This MCP server retrieves and consolidates positive and negative Agoda hotel reviews, enabling LLMs to provide balanced insights for travel decision-making.

Capabilities

Resources
Access data sources
Tools
Execute functions
Prompts
Pre-built templates
Sampling
AI model interactions

Agoda Review MCP Server

The Agoda Review MCP server is a lightweight service that exposes hotel‑review data from Agoda to large language models via the Model Context Protocol. By aggregating both positive and negative reviews for a given property, it gives an AI assistant the ability to provide balanced, evidence‑based recommendations. This solves a common pain point for travel‑related applications: pulling trustworthy sentiment data from a third‑party source and presenting it in a format that an LLM can easily consume.

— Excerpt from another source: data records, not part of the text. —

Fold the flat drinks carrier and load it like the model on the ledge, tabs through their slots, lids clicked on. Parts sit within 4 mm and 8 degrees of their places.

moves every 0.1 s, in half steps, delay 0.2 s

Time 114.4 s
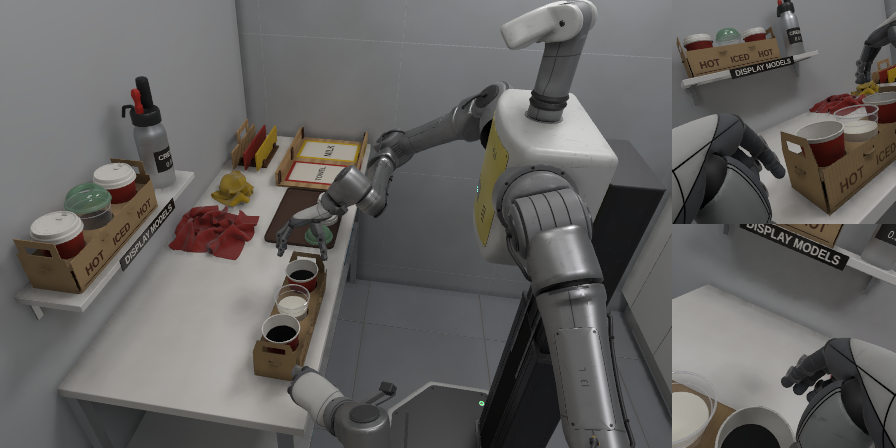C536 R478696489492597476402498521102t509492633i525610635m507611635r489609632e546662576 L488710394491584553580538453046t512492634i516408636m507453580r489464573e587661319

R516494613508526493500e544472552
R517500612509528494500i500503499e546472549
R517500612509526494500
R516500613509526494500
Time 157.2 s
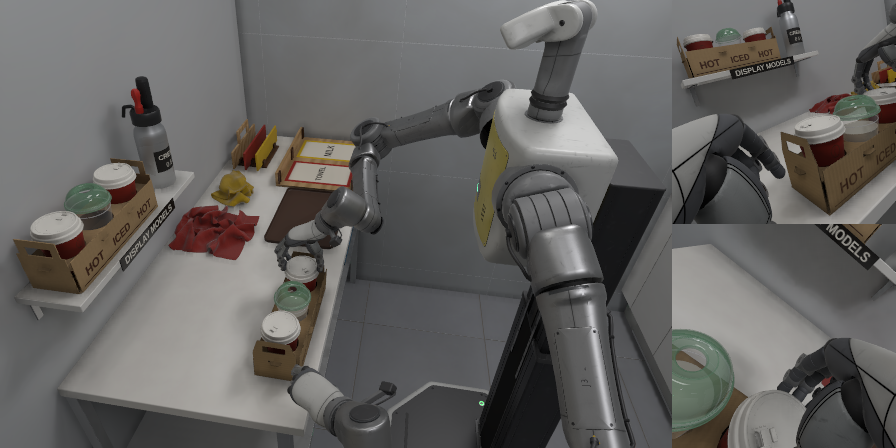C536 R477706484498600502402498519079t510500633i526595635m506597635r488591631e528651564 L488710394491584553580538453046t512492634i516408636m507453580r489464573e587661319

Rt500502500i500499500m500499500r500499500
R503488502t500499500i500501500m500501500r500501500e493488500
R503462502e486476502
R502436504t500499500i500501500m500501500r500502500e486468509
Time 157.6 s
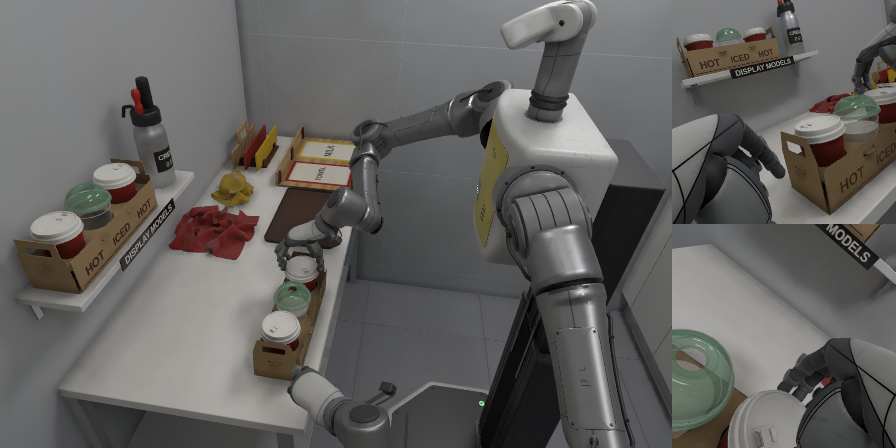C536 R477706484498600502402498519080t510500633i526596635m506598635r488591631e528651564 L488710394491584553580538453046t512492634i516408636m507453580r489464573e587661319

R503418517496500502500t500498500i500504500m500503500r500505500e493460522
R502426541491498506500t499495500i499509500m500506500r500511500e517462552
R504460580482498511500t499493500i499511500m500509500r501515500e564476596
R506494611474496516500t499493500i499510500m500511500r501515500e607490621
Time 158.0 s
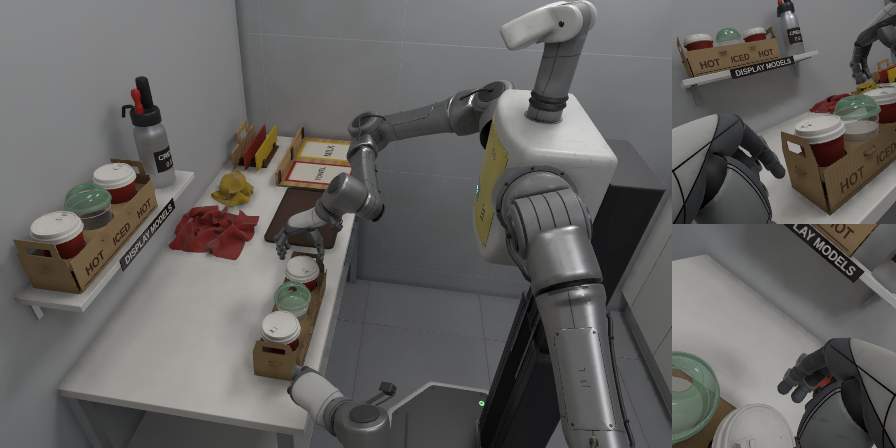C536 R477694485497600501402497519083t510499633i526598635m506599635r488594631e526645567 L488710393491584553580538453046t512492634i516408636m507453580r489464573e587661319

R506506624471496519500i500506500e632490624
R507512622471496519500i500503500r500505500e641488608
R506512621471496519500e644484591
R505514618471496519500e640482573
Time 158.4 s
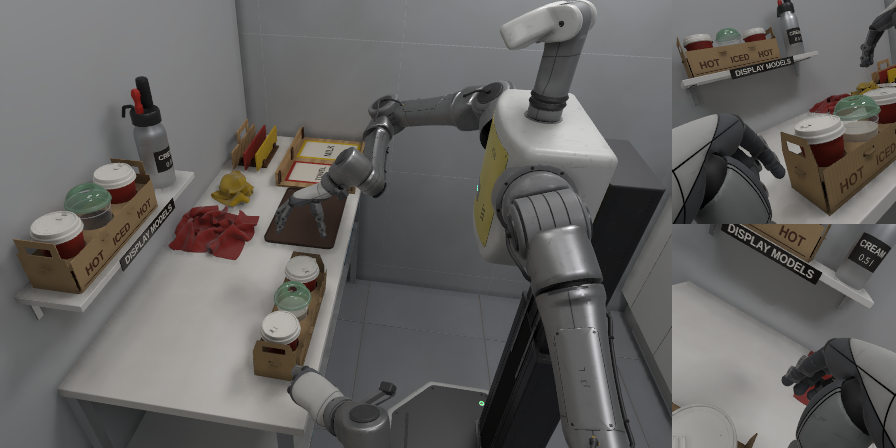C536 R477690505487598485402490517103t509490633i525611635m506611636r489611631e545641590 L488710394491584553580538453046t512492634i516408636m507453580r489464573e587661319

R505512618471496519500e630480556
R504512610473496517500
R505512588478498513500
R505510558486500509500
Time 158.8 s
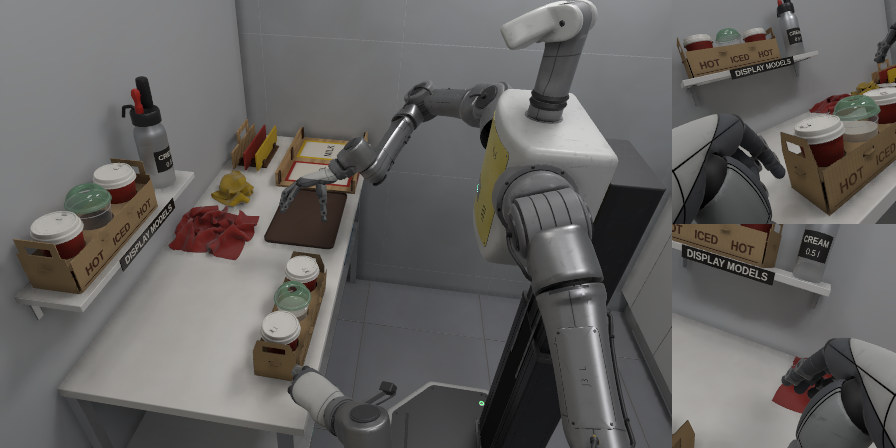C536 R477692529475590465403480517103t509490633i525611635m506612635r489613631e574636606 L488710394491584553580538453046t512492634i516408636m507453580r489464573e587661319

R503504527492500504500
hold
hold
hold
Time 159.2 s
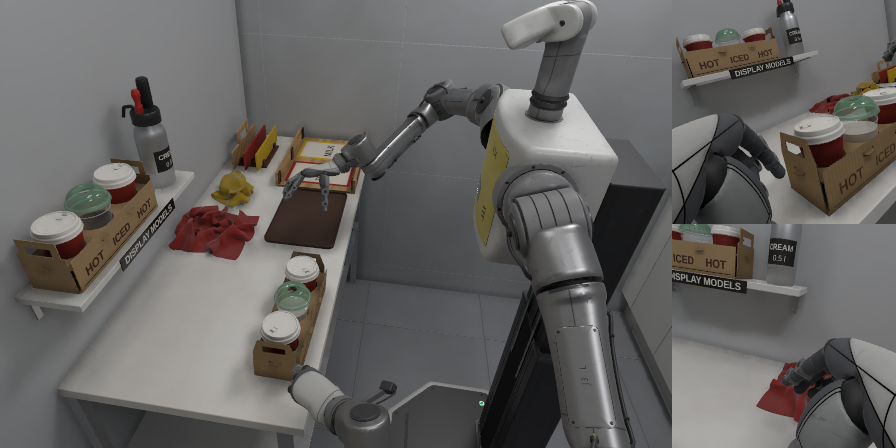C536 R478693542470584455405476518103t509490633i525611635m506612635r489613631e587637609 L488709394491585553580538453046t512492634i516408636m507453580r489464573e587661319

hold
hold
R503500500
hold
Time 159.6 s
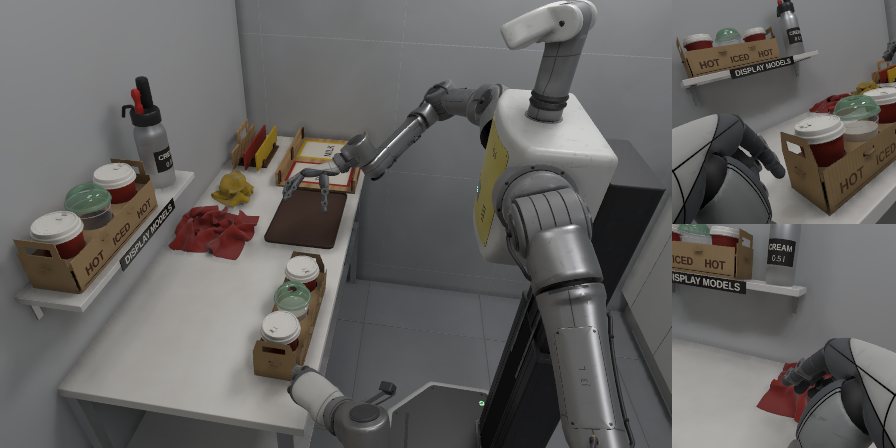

The server runs on Java 17+ and bundles a small REST interface that the MCP client can query. When an LLM asks for “reviews of Hotel X in Bali,” the server performs a lookup against Agoda’s public review feed, stitches together the most relevant comments, and returns them as structured JSON. The LLM can then reference these reviews in its response or feed them into downstream prompts for sentiment analysis, summary generation, or personalized suggestions. Because the data is delivered in a uniform schema, developers can quickly integrate it into existing Claude workflows without writing custom parsers.

Key capabilities include:

  • Dual‑sentiment aggregation – the server automatically pulls both positive and negative reviews, giving a holistic view of user experience.
  • Search‑by‑hotel – query by hotel name, ID, or location to retrieve the latest reviews.
  • Structured output – each review is returned with rating, author, date, and full text, ready for NLP pipelines.
  • Stateless design – no persistent storage is required; the server fetches fresh data on each request, ensuring up‑to‑date insights.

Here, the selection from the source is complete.